Key: The key is the correct response to an item.
KSA: KSA is an acronym for Knowledge, Skills, and Abilities. A critical step in testing for employment or professional credentials is to determine the KSAs that are important in a job. This is often done via a job analysis study.
Licensure: A testing program mandated by a government body. The test must be passed in order to perform the task in question, whether it is to work in the profession or drive a car.
Norm-Referenced: A test score (not a test) is norm-referenced if it is interpreted with regard to the performance of other candidates. Percentile rank is an example of this, because it does not provide any information regarding how many items the candidate got correct.
P-value (or P+): A classical index of item difficulty, presented as the proportion of candidates who correctly responded to the item. A value above 0.90 indicates an easy item, while a value below 0.50 indicates a relatively difficult item. Note that it is inverted; a higher value indicatesless difficulty.
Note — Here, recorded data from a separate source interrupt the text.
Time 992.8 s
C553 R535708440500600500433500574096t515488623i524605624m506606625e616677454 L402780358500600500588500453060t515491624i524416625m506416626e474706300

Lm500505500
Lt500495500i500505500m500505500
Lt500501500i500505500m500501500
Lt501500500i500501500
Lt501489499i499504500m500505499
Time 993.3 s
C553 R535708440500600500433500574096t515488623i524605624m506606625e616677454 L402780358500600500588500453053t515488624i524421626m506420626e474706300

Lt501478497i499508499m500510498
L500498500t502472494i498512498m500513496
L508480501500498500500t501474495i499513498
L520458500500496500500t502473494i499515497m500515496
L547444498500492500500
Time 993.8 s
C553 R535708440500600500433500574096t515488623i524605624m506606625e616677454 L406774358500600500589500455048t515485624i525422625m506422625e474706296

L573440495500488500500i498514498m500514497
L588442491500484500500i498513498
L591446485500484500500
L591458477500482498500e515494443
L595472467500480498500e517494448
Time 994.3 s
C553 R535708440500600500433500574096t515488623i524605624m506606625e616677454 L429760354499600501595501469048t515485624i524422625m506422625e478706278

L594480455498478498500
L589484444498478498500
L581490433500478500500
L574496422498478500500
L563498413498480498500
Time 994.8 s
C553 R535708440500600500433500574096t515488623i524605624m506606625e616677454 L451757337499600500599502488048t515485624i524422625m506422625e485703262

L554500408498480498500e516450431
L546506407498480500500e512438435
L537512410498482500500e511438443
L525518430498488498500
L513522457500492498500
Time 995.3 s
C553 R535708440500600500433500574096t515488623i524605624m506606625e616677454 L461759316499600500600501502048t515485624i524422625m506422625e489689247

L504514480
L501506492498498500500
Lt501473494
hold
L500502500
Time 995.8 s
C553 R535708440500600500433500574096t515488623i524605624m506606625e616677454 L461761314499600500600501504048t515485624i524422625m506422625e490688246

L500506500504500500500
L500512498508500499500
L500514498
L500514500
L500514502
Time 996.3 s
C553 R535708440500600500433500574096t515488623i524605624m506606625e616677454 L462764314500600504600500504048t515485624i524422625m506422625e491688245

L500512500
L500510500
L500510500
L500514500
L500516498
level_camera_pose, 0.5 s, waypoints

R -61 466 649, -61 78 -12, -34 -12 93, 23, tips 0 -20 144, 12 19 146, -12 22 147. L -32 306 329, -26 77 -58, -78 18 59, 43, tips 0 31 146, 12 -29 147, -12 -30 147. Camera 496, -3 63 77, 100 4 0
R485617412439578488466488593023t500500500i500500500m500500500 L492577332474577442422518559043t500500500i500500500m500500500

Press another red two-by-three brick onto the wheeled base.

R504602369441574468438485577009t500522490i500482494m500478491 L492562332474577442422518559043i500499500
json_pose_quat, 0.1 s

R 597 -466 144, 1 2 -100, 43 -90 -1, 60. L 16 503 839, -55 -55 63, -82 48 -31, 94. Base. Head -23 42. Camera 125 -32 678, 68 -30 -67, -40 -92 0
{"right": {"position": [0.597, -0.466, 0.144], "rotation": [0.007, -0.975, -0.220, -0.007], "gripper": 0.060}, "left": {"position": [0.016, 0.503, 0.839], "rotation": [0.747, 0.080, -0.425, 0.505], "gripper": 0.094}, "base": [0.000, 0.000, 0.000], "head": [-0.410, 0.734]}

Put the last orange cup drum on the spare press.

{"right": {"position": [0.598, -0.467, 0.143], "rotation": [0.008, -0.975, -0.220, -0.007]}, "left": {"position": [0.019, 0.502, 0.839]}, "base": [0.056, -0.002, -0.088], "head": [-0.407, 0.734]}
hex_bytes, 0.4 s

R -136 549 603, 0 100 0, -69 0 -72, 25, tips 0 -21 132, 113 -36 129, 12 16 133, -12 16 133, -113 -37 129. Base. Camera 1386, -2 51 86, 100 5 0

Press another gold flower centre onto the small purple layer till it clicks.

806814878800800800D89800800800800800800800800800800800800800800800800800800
Point-Biserial Correlation: A classical index of item discrimination, calculated as the Pearson correlation between the item score and the total test score. If below 0.0, low-scoring candidates are actually doing better than high-scoring candidates, and the item should be revised or retired. Low positive values are marginal, higher positive values are ideal.
Pretest (or Pilot) Item: An item that is administered to candidates simply for the purposes of obtaining data for future psychometric analysis. The results on this item are not included in the score. It is often prudent to include a small number of pretest items in a test.
Reliability: A measure of the repeatability or consistency of the measurement process. Often, this is indexed by a single number, most commonly the internal consistency index coefficient alpha or its dichotomous formulation, KR-20. Under most conditions, these range from 0.0 to 1.0, with 1.0 being perfectly reliable measurement. However, just because a test is reliable does not mean that it is valid, i.e., measures what it is supposed to measure.
Scaling: Scaling is a process of converting scores obtained on an exam to an arbitrary scale. This is done so that all the forms and exams used by a testing organization are on a common scale. For example, suppose an organization had two testing programs, one with 50 items and one with 150 items. All scores could be put on the same scale to standardize score reporting.
Standard-Setting Study: A formal study conducted by a testing organization to determine standards for a testing program, which are manifested as a cutscore. Common methods include the Angoff, Bookmark, Contrasting Groups, and Borderline Survey methods.
Subject Matter Expert (SME): An extremely vital person in the test development process. SMEs are necessary to write items, review items, participate in standard-setting studies and job analyses, and oversee the testing program to ensure its fidelity to its true intent.
Validity: Validity is the concept that test scores can be interpreted as intended. For example, a test for certification in a profession should reflect basic knowledge of that profession, and not intelligence or other constructs, and scores can therefore be interpreted as evidencing professional competence. Validity must be formally established and maintained by empirical studies as well as sound psychometric and test development practices.